Colorado shared a border with Wyoming, and north-south traffic was significant. Coloradans, with their distinctive green-and-white mountain license plates, were ubiquitous throughout Wyoming and wouldn’t draw a second look. Intuitively, Nate knew they’d identified the man who had looted his bluffs. The man who would pay for it in bruised flesh, broken bones, and possibly his life, if he got chippy.
—
So where is he?” Nate had asked.
He knew that successful falcon smuggling required certain resources. It couldn’t be done by an itinerant in a rental car. In addition to the climbing equipment and the bownet traps used to capture birds, a semipermanent place had to be secured with room, electricity, and most of all privacy. Eggs couldn’t be kept alive or young birds fed and housed for long in a motel room or vehicle without arousing suspicion. The smuggler would need to secure the young birds while he built his inventory. Falcons needed to be hooded, fed, and watered.
The captured birds could be held anywhere—an outbuilding, garage, workshop—as long as they were kept out of view from locals or passersby. Trying to figure out who might have recently rented such a space seemed all but impossible, the three of them decided.
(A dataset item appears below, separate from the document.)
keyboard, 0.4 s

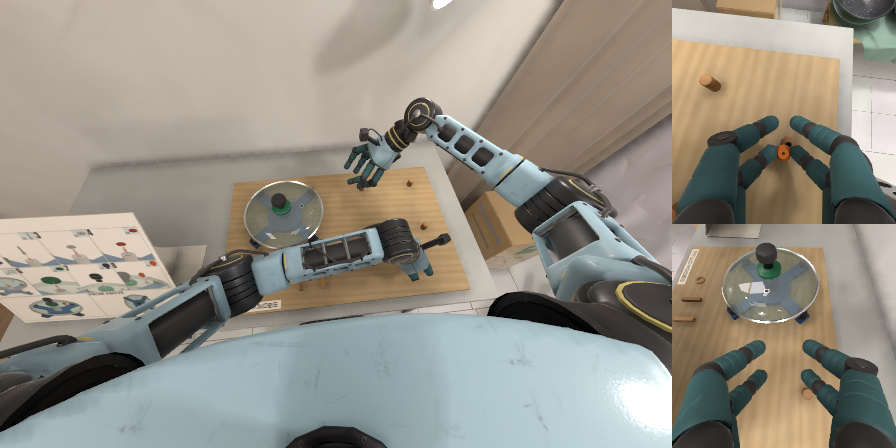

But falcon food was a different story. Young raptors needed to eat prey on a schedule, as Nate could attest. Buyers didn’t like it if the wild falcons they wanted to purchase had subsisted on commercial feed. Rabbits, pigeons, ducks, grouse, and other wild species had to be available in quantity to keep the birds healthy. Nate spent more than half of his hours hunting and trapping to keep his Air Force maintained. Sheridan had taken on a big chunk of that burden.
And it was Sheridan who asked the question aloud that put Nate on the trail of Axel Soledad.
“If you just showed up in Saddlestring with a dozen hungry birds,” she asked, “where would you go to find food for all of them in a hurry?”
—
He’d taken Sheridan with him to town in the Yarak, Inc. van and parked it in front of Rex’s Taxidermy on Main Street. Nate had stayed in the van while Sheridan went inside to see Dusty Tuckness, the owner.
Tuckness was small, plump, odd, and very energetic. He’d purchased the shop from Matt Sandvick a few years before, and his obvious goal was not only to run the busiest taxidermy facility in a thriving hunting community, but to create a destination for visitors. He had a loading dock in the back for receiving big-game carcasses and a showroom in front with local mounts, as well as exotic animals that hunters had sent him from all over the country, including tigers, lions, and Cape buffalo.
Tuckness was preparing his shop to host a Chamber of Commerce social later that night. He wanted to show off the changes he’d made in the facility and urge locals to send tourists his way.
His newest and most lucrative venture was selling “prairie dog skin rugs” that looked like miniature versions of bearskin rugs and were meant to be used as place mats at the dinner table. The tanned rodent skin had all four paws splayed out and an intact head with beady plastic eyes and an open mouth to show its yellow teeth. Tuckness sold them in sets of four for two hundred dollars a set or individually for seventy-five. He didn’t care that most of the tourists who bought them intended them as gag gifts.